As we reopen (health care and other businesses), it is imperative we ramp up, closely monitor, and maintain:

  • Testing: ensure widespread easily available tests (PCR) to identify patients and monitor for outbreaks and surges.
  • Patient Monitoring: Intensely follow up patients who test positive to monitor their health (people with COVID-19 can deteriorate 7 – 10 days out) and assure they have what they need for isolation.
  • Contact Tracing: Connect with patients’ close contacts from the patients’ infectious period, ensure the contacts are quarantined and monitored for health issues during the quarantine period. Contact tracing is important for minimizing viral transmission as well as calculating the R0 value (how many people does one patient typically infect) and assuring R0 is maintained as low as possible.
  • Social Distancing Compliance: Maintain ongoing social distancing with intermittent higher intensity when outbreaks or surges are detected.
  • Healthcare Surge Capacity: Maintain increased and unused critical care and non-critical care hospital capacity for surges.
  • PPE Supplies: Ensure there is sufficient PPE for all of health care, first responders, and essential services.
  • Disease Tracking: Ensure there is adequate daily monitoring of viral transmission, including of cases, hospitalizations and deaths in order to ensure there is decreasing or low levels of viral transmission and to detect outbreaks and surges early. This is critical since this virus has been shown to surge and overwhelm health care systems very rapidly.

Two future resources that may assist us:

  • When a reliable antibody test is available, this should be used to determine the extent and duration of immunity.
  • Mobile phone apps such as what Google and Apple are working on, could also help with monitoring, though privacy concerns need to be addressed.

Until there is widespread effective vaccine and/or treatment, we can expect our federal and state governments will use the three knobs available to them to influence the R0 (the variable that indicates on average how many people an infected person is infecting, the goal is to keep it 1 or below):

  • Isolating patients and tracing and quarantining their contacts
  • Social distancing mandates
  • Border and travel restrictions.

Governments around the world will be challenged to balance the health of their citizens, the freedoms of their population, and economic constraints.
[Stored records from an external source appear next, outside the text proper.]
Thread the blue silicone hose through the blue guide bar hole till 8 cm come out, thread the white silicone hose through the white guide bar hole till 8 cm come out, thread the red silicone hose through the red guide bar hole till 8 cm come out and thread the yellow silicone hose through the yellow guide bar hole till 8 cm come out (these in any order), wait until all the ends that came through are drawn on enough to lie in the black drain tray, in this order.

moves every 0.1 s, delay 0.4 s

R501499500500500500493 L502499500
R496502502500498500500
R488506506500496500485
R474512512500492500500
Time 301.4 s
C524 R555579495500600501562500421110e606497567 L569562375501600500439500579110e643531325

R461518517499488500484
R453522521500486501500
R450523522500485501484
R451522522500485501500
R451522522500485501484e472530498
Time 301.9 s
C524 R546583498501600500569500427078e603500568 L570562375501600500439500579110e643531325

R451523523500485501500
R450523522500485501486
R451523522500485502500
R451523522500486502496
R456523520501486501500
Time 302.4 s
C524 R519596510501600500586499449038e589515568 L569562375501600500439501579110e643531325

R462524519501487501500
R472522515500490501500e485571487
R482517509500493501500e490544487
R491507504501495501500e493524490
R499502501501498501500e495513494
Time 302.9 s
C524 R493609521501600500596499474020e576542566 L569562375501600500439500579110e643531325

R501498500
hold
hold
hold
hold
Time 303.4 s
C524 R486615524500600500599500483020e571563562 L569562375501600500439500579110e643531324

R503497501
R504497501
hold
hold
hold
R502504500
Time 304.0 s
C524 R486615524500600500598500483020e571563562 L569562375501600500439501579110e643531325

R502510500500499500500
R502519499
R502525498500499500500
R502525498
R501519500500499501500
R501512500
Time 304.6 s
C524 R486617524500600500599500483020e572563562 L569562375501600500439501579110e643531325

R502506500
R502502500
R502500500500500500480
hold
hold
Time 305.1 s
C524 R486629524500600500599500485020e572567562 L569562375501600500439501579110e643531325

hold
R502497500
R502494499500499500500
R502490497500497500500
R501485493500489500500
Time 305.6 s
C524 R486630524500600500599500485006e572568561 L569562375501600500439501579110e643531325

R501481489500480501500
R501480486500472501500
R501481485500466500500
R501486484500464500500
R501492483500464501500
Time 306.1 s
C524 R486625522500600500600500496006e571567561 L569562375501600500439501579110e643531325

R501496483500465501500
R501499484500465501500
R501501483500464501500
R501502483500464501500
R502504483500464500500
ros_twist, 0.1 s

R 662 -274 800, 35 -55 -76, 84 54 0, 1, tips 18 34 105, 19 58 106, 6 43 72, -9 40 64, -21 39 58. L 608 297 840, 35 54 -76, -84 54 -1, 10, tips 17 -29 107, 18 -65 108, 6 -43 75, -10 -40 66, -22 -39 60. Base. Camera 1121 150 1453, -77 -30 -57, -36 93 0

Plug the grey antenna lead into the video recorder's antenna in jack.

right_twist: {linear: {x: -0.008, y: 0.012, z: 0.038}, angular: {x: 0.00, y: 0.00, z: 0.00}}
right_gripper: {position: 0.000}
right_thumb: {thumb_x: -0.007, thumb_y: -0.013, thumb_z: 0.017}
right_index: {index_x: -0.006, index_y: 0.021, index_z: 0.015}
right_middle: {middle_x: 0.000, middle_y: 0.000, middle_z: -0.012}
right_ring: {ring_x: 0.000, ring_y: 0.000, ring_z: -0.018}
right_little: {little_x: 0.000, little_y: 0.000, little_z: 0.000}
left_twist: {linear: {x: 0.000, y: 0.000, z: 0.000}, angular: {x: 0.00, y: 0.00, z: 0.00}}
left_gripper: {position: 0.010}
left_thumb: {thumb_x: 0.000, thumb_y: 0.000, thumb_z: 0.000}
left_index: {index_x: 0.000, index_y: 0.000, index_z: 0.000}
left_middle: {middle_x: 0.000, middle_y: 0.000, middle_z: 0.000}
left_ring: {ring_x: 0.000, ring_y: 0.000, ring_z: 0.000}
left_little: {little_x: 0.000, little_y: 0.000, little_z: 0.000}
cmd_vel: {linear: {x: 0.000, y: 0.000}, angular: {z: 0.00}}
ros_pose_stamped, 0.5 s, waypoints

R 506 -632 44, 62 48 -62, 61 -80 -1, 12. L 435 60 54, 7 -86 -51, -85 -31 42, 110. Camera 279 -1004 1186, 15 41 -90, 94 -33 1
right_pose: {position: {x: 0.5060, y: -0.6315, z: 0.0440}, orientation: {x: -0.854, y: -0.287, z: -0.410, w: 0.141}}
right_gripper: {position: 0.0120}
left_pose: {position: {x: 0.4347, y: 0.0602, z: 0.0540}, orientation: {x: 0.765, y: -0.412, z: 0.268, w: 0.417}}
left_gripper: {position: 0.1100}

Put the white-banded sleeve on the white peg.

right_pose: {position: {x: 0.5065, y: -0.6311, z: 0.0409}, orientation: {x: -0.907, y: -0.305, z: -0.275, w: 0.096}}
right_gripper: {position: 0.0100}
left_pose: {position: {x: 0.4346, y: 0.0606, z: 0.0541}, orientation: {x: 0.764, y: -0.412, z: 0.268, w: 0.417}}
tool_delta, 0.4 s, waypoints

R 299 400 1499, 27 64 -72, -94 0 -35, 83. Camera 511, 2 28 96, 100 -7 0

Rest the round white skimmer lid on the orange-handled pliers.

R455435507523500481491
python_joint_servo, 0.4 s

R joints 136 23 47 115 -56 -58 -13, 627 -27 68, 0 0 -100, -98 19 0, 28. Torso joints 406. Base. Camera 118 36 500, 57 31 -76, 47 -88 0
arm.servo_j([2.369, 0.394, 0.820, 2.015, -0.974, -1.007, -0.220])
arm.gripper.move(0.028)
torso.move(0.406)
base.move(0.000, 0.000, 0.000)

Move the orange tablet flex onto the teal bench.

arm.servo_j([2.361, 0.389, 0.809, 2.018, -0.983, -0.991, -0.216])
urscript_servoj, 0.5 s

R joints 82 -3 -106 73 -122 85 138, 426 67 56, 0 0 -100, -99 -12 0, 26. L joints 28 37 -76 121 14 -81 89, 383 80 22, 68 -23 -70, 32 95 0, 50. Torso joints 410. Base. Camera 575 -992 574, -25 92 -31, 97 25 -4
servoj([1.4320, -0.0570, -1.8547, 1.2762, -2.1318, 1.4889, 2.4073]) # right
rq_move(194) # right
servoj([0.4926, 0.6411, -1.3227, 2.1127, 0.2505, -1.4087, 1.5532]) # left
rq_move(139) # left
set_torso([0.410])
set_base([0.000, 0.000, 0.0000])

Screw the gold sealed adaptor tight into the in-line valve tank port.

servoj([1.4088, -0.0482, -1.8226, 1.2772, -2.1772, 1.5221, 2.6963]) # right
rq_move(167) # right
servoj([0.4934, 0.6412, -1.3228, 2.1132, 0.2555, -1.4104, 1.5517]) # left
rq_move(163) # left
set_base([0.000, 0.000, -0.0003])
With widespread testing, monitoring of patients (tracking and isolation), and contact tracing and quarantine, distancing measures can be timed to avoid overshooting critical care capacity. We will most likely need ongoing social distancing with intermittent intensity, yet there are many uncertainties, and how this journey unfolds is unclear.

As Marc Lipsitch, a leading infectious disease epidemiologist said recently, “we’ve managed to get to the life raft, but I’m really unclear how we will get to the shore.” Let’s hope for fair winds and following seas, but hold tight onto the tiller of the rudder of science.

Dr. Dora Anne Mills is the chief health improvement officer for MaineHealth and former head of the Maine Center for Disease Control and Prevention.